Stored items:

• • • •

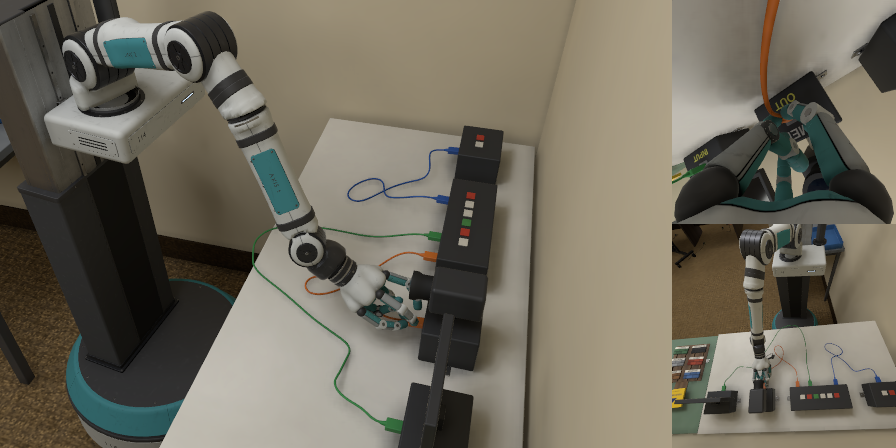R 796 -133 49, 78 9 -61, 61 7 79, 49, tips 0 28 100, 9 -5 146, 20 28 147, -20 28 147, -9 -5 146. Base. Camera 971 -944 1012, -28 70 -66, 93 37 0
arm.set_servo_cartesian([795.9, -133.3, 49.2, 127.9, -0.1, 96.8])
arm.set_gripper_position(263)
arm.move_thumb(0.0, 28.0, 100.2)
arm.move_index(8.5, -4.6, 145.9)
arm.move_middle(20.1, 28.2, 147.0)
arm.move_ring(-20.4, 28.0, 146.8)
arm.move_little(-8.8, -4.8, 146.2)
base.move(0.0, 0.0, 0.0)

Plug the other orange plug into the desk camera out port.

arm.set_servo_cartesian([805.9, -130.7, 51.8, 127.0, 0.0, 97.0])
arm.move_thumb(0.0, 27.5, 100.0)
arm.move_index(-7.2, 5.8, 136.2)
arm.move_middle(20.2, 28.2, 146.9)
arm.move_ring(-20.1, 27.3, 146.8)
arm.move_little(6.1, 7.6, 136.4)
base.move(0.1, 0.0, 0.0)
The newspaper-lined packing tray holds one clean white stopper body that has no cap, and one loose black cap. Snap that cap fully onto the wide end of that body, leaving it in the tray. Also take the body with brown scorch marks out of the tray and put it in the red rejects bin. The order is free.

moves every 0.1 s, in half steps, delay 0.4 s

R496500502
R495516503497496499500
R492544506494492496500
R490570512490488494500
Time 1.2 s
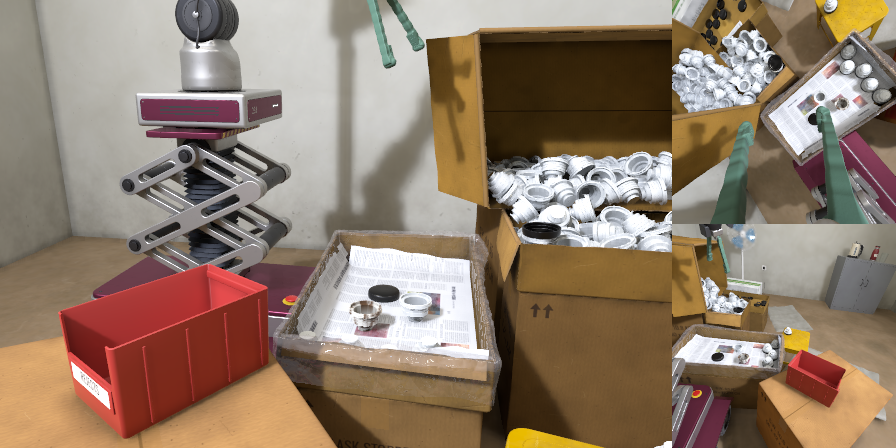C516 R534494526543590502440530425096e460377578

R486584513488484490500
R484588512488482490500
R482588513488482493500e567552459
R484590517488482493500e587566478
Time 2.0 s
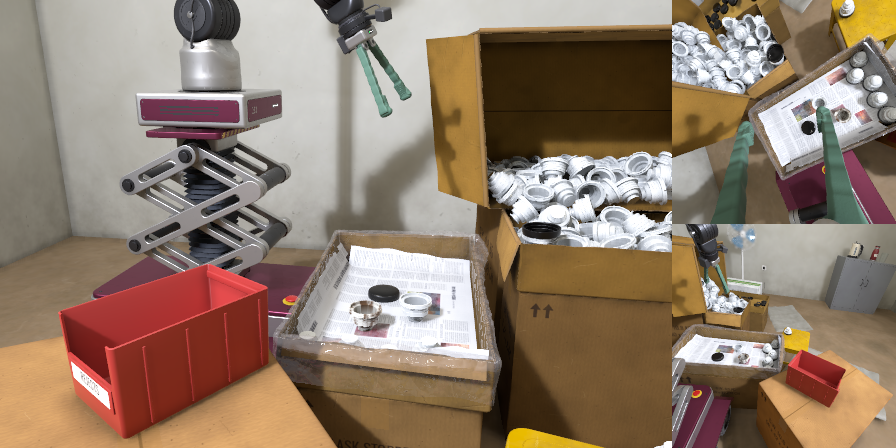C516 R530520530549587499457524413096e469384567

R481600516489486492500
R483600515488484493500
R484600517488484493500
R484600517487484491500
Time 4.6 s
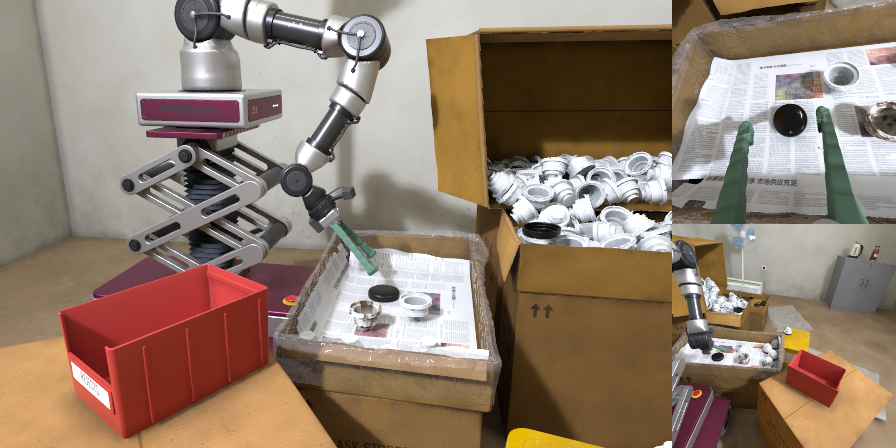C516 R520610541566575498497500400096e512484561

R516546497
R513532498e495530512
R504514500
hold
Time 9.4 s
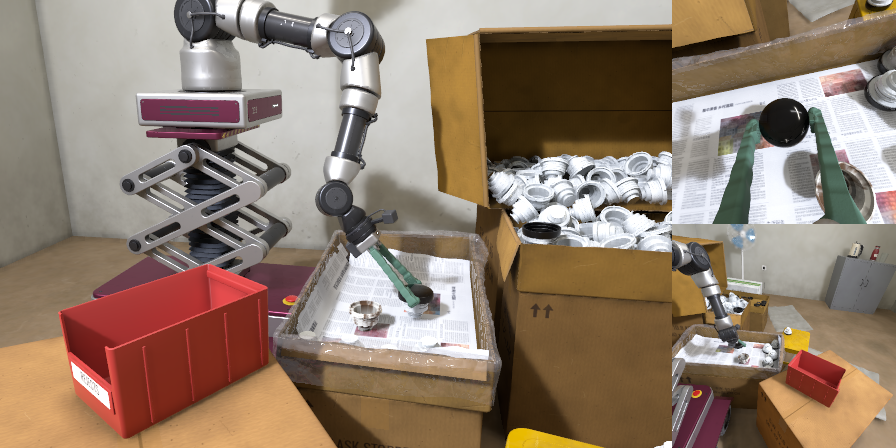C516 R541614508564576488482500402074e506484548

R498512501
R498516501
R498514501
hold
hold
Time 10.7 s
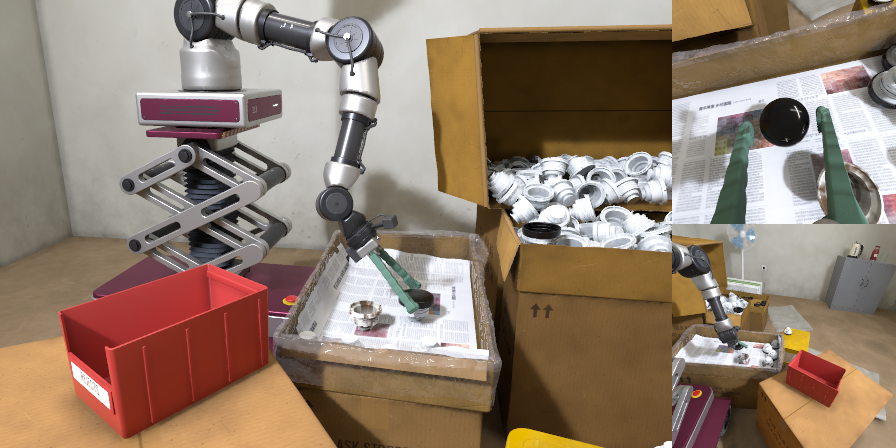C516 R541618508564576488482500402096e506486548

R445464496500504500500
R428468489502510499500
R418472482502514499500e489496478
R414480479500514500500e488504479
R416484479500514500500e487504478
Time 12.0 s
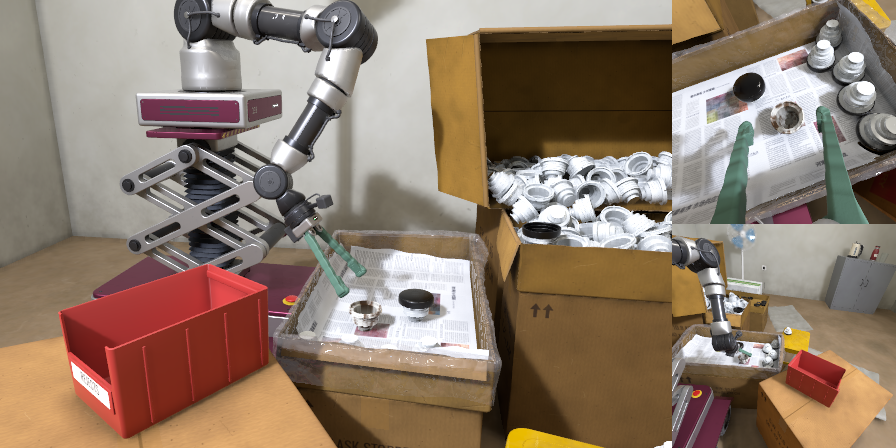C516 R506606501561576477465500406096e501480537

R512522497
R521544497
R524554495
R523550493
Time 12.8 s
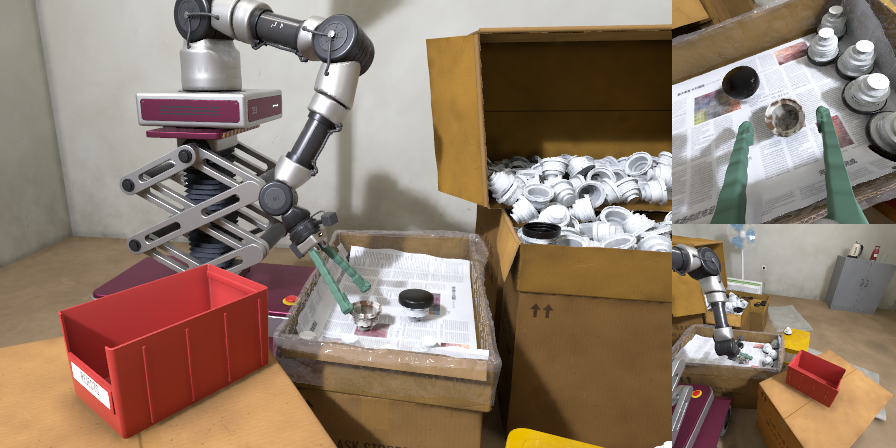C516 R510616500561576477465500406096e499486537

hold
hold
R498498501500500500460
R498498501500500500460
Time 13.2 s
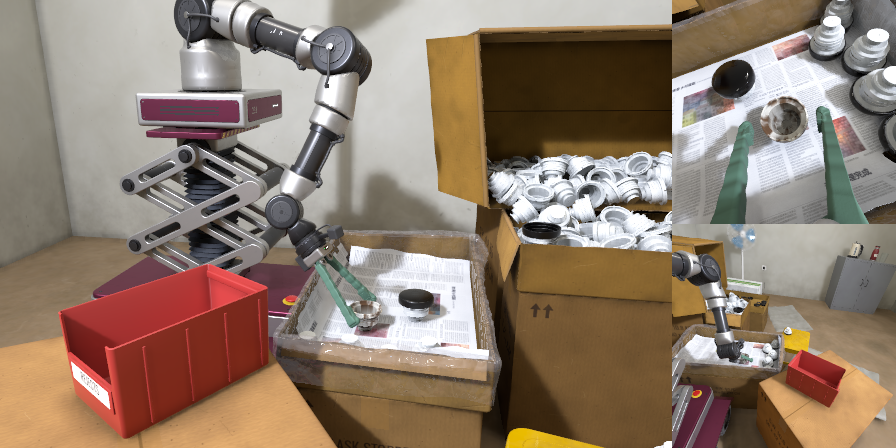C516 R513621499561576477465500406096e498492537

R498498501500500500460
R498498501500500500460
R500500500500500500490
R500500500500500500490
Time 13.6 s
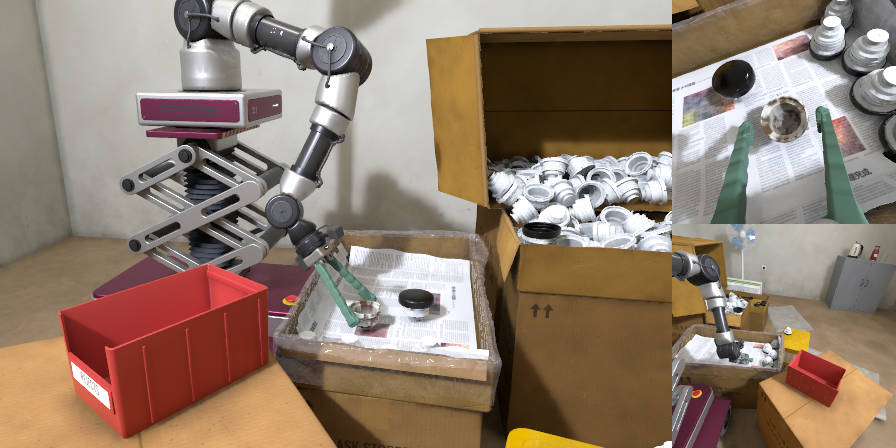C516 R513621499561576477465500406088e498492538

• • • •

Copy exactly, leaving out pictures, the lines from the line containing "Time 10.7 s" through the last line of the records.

Time 10.7 s
C516 R541618508564576488482500402096e506486548

R445464496500504500500
R428468489502510499500
R418472482502514499500e489496478
R414480479500514500500e488504479
R416484479500514500500e487504478
Time 12.0 s
C516 R506606501561576477465500406096e501480537

R512522497
R521544497
R524554495
R523550493
Time 12.8 s
C516 R510616500561576477465500406096e499486537

hold
hold
R498498501500500500460
R498498501500500500460
Time 13.2 s
C516 R513621499561576477465500406096e498492537

R498498501500500500460
R498498501500500500460
R500500500500500500490
R500500500500500500490
Time 13.6 s
C516 R513621499561576477465500406088e498492538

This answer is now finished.